Courtesy illustration
The proposed twin bike lanes along Kanawha Boulevard would run beside the pedestrian walkway and be separated from traffic lanes by a four-foot-wide green space. All four traffic lanes will be maintained.

CHARLESTON, W.Va. -- Charleston could finally get its first official bike lanes by the end of the year, City Manager David Molgaard said, if City Council members OK a design contract next week.

"We're going to recommend a contract with TRC Engineers for up to $280,000 to provide planning, design and contract administration services related to the Kanawha Trestle walk and bikeway system," Molgaard said.

Its name notwithstanding, the project involves dual bike lines -- one in each direction -- along the river side of Kanawha Boulevard, from Magic Island to Patrick Street, Molgaard said.

Consultants working on a new comprehensive plan for the city unveiled the bike lane proposal last September during an Imagine Charleston open house at the Culture Center.
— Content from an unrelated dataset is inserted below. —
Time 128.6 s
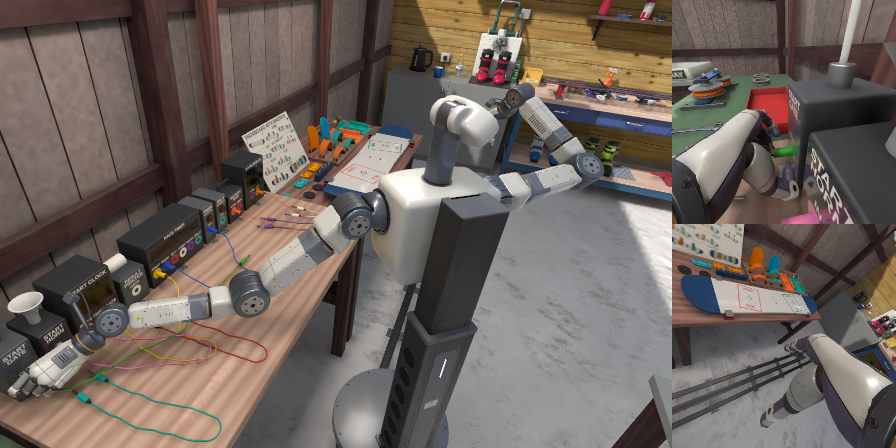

Council members agreed in October to redirect $2.2 million of city and federal funds to the project. The money was originally earmarked for the Kanawha Trestle Trail plan to convert the CSX train trestle for hiking and biking, which engineers said could cost $15 million or more.

An ad hoc committee unanimously chose TRC among eight firms that responded to a request for qualifications, Molgaard said. Unlike most other firms, TRC came up with a novel approach.

"My initial thought, and most of the other firms agreed, was to keep the curbs [between the Boulevard and the walkway] and keep the light fixtures in place, which put the bike lanes near to the traffic. We were thinking you'd need some kind of bollard system to provide separation from the traffic," Molgaard said.

"One of the things I think the selection committee liked about the system from TRC was the provision for a buffer between the bike lanes and vehicular lanes. They felt we could move the light poles north, move the bike lanes next to the pedestrian walkway and add a little green space, some plantings."

TRC's plan may cost more, Molgaard said, but he thinks it's a better solution.

"The plan contemplates maintaining four lanes of vehicular traffic but would involve removing the medians, shifting lanes of traffic to the north and narrowing the lanes." Traffic lanes that now vary from 11 to 13 feet wide would be trimmed to about 10.5 feet, he said.

"The goal would be to maintain as much on-street parking as possible. We may have to relocate some parking."

The basic concept already has the blessing of state highways officials, who approved the reassignment of the funds the late Sen. Robert C. Byrd, D-W.Va., earmarked for the trestle project.

"I think we're looking at a budget of $2.2 million," Molgaard said, which may not be enough to finish the job given TRC's conceptual design.

"It could be we may not get all the way to Patrick Street. That will be fleshed out in this process," he said. "We'll plan the whole project and see what we can do with value engineering."

Design could take about four months, and construction another five months, Molgaard said, "so potentially 10, 11 months from now" it could be done.